Figure 4Radiomics nomogram developed with receiver operating characteristic (ROC) curves and calibration curves. (A) A radiomics nomogram incorporating the radiomics signature and CT-reported lymph node (LN) status was developed in the training set. Comparison of ROC curves between the CT-reported LN status, radiomics signature, and radiomics nomogram for the prediction of LN metastasis in the training set (B) and validation set (C). Calibration curves of the radiomics nomogram in the training set (D) and validation set (E).
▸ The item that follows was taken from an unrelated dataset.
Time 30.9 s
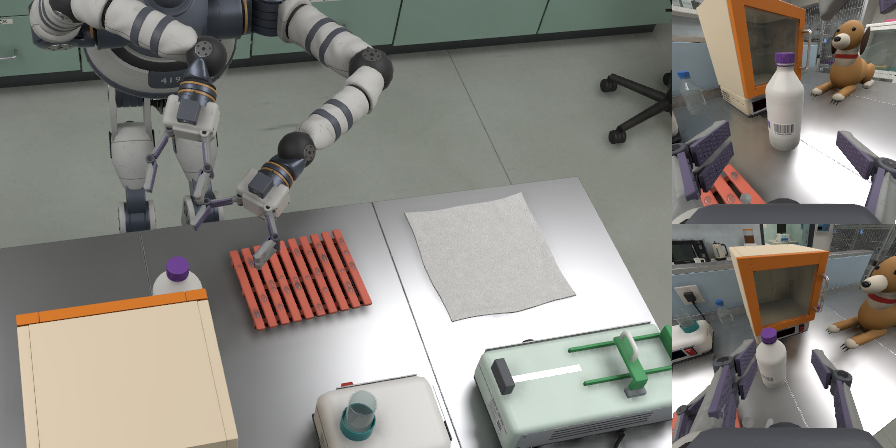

Performances of the CT-reported LN status, radiomics signature, and radiomics nomogram.
| Model | Training set (n = 85) | Validation set (n = 37) | ||||||
|---|---|---|---|---|---|---|---|---|
| Accuracy | AUC (95% CI) | Sensitivity | Specificity | Accuracy | AUC (95% CI) | Sensitivity | Specificity | |
| CT-reported LN status | 72.94% | 0.692 (0.589, 0.796) | 56.67% | 81.82% | 70.27% | 0.665 (0.501, 0.829) | 53.85% | 79.17% |
| Radiomics signature | 67.06% | 0.733 (0.623, 0.843) | 83.33% | 58.18% | 67.57% | 0.721 (0.550, 0.892) | 76.92% | 62.50% |
| Radiomics nomogram | 81.18% | 0.853 (0.767, 0.939) | 76.67% | 83.64% | 78.38% | 0.853 (0.731, 0.975) | 61.54% | 87.50% |
AUC, area under the curve; CI, confidence interval; LN, lymph node.
Figure 5The decision curves of radiomics signature and radiomics nomogram in the training set (A) and validation set (B). The y-axis indicates the net benefit. The x-axis indicates the threshold probability at a range of 0.0 to 1.0. The red and green dotted lines represent the decision curves of radiomics signature and radiomics nomogram, respectively. The light gray line represents the decision curve of the assumption that all patients suffer from LN metastasis, and the dark gray line represents the decision curve of the assumption that no patients suffer from LN metastasis. The radiomics nomogram had higher net benefit than radiomics signature.